10.1182/blood.v76.11.2327.2327 ◽

1990 ◽

Vol 76 (11) ◽

pp. 2327-2336 ◽

Cited By ~ 164

Author(s):

R Pieters ◽

AH Loonen ◽

DR Huismans ◽

GJ Broekema ◽

MW Dirven ◽

...

Keyword(s):

Drug Resistance ◽

Cell Survival ◽

Mtt Assay ◽

Large Scale ◽

Drug Sensitivity ◽

Lymphoblastic Leukemia ◽

Leukemia Cells ◽

Response Curves ◽

Mtt Reduction

Abstract The knowledge about drug resistance in childhood leukemias and acute lymphoblastic leukemia (ALL) in general is limited. This is because of the lack of a suitable in vitro drug sensitivity assay, which is in part due to low in vitro ALL cell survival. We recently adapted the highly efficient 3-[4,5-dimethylthiazol-2-yl]-2,5-diphenyl tetrazolium bromide (MTT) assay to test cells from ALL patients and showed that its results were comparable with those of the DiSC assay, up to now the most valid but laborious assay. In this study, in vitro drug sensitivity was assessed in cells from 82 children with leukemia, 79 of whom had ALL, with the MTT assay. Dose response curves were obtained for 6-mercaptopurine, 6-thioguanine (6-TG), prednisolone (Pred), daunorubicin (DNR), vincristine (VCR), cytosine arabinoside (Ara-C), L- asparaginase (L-Asp), mafosfamide, and mustine.
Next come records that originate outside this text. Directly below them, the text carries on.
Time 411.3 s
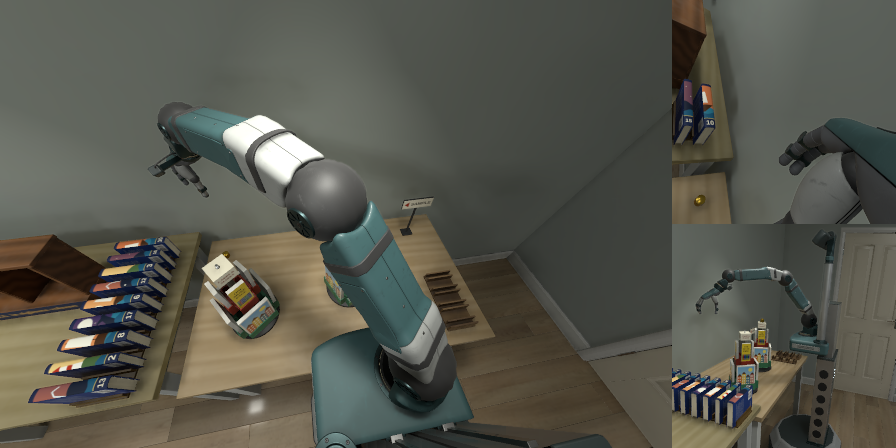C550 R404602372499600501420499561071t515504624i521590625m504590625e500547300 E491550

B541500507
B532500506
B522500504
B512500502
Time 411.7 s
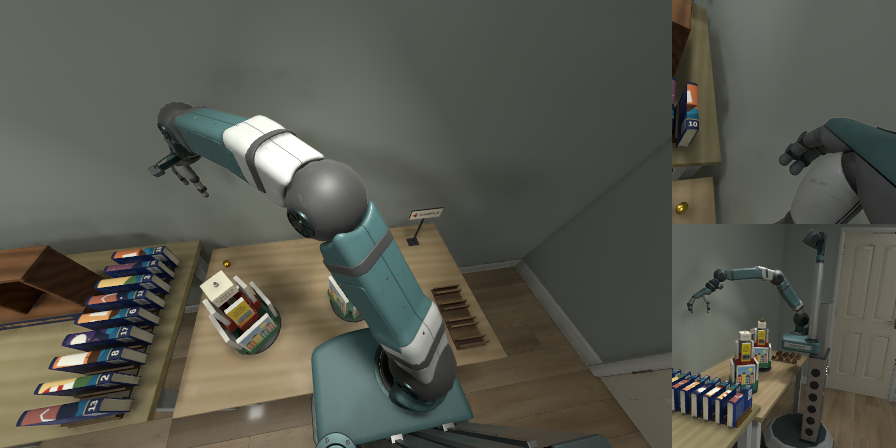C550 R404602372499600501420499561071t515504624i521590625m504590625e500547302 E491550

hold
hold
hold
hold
A cytotoxic effect of methotrexate could be detected in only a few cases. Large interindividual differences in drug sensitivity were detected. Compared with leukemia cells from newly diagnosed patients, leukemia cells from relapsed patients were significantly more in vitro resistant to 6-TG, Pred, Ara-C, mafosfamide and mustine but not to DNR, VCR, and L-Asp. Improvements of culture medium and methods to increase MTT reduction were studied. From 10 components tested, addition of insulin and bovine serum albumin to serum-containing medium improved ALL cell survival. Addition of succinate did not increase the amount of MTT reduction. We conclude that the in vitro MTT assay highly facilitates large-scale studies on drug resistance of ALL patients that can lead to rational improvements in existing treatment protocols.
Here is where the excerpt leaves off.